Sunday, May 31, 2009

Speculation

There is a bright side to almost everything, even recession.

Demand for energy, especially for oil, generally drops during an economic downturn and this one has been no exception. David R. Baker of the San Francisco Chronicle reported on May 24 that Americans used 2.7 per cent less gasoline in the previous four weeks than in the corresponding period in 2008. Prices for a barrel of oil sold on the New York Mercantile Exchange briefly dropped to below $34 in December and January and demand, reported McClatchy newspapers on May 23, has fallen to a 10-year low while inventories are at their highest levels in almost twenty years.

And yet.... as of May 20, crude oil prices had risen more than 70 per cent since mid- January with the average price of regular gasoline at the pump costing $2.33, 28 cents a gallon more than a month earlier. And in the past eleven days, they've gone higher. The oil companies are doing their share at keeping prices up, operating refineries at below 85 per cent of capacity while "an estimated 100 million barrels worldwide are sitting in tanker ships, which companies have been using as floating storage bins." But oil companies are not the major culprits, as McClatchy explained:

This time, Wall Street speculators — some of them recipients of billions of dollars in taxpayers’ bailout money — may be to blame.

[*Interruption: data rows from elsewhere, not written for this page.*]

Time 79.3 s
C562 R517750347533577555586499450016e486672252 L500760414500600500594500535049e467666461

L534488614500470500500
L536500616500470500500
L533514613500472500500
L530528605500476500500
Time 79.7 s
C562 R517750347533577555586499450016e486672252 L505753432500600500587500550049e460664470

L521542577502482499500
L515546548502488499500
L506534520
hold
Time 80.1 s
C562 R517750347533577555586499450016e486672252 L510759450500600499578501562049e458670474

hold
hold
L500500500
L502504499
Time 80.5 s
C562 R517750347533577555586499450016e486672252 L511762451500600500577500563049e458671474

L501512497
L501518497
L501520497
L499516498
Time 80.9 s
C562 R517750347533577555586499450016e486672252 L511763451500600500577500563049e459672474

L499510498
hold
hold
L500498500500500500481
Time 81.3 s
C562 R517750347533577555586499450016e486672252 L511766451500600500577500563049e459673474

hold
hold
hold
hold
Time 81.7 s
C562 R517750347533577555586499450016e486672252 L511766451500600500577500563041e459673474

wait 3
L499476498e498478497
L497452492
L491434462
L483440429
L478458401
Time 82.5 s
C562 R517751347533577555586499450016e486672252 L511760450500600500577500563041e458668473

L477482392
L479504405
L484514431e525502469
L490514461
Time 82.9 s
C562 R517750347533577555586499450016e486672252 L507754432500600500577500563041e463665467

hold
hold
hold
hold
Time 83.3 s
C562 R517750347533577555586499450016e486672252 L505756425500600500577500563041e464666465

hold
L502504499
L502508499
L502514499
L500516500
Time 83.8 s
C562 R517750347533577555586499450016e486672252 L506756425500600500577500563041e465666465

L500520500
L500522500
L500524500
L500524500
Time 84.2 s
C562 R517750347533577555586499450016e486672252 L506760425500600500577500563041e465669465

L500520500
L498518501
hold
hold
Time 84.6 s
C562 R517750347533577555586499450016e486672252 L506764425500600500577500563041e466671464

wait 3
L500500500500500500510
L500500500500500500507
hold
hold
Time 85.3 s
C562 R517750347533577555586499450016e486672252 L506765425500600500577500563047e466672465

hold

Big Wall Street banks such as Goldman Sachs & Co., Morgan Stanley and others are able to sidestep the regulations that limit investments in commodities such as oil, and they’re investing on behalf of pension funds, endowments, hedge funds and other big institutional investors, in part as a hedge against rising inflation.

These investors now far outnumber big fuel consumers such as airlines and trucking companies, which try to protect themselves against price swings. The big investors are betting that the economy eventually will rebound, that the Obama administration’s spending policies and Federal Reserve actions will trigger inflation and that oil prices will rise.

“They’re buying because they think it will diversify their portfolio, and they think it will diversify their portfolio against inflation, and maybe they think the economy will turn around,” said Michael Masters, a hedge-fund manager who testified before Congress last year about the consequences of what are called exchange-traded funds.

Oil contracts are traded mostly in U.S. dollars, and inflation would erode the value of oil earnings, stocks or any other asset denominated in U.S. currency. Many investors are pouring money into oil futures — contracts for future deliveries of oil at specified prices — in the belief that oil prices will rise as inflation erodes the dollar’s value.


This has not gone unnoticed in the halls of Congress. Noting the impact of speculation on energy prices, Representative Bart Stupak (D.-Mich.) observes

We are in the middle of a recession, supply is at a 20-year-high, demand is at a 10-year low, yet oil prices are up 70 percent since the beginning of the year. This cannot be explained by simple supply and demand.

And so he has inserted into the climate bill wending its way through Congress

provisions that would ban some types of oil trades and regulate others that don't take place on a formal market. Limits on the number of oil contracts a speculator can hold would be extended to cover those trades as well as trading on electronic exchanges and overseas markets.

We now are six days beyond the observance of Memorial Day and one day beyond the traditional Memorial Day and have given thanks for the freedom in this land and the sacrifices which have helped safeguard it. Let us be thankful also that there are a few legislators who recognize our need to be protected from the greed and machinations of corporations which have fed at the trough of the American taxpayer and are only too willing to fuel an inflationary spiral they're betting on.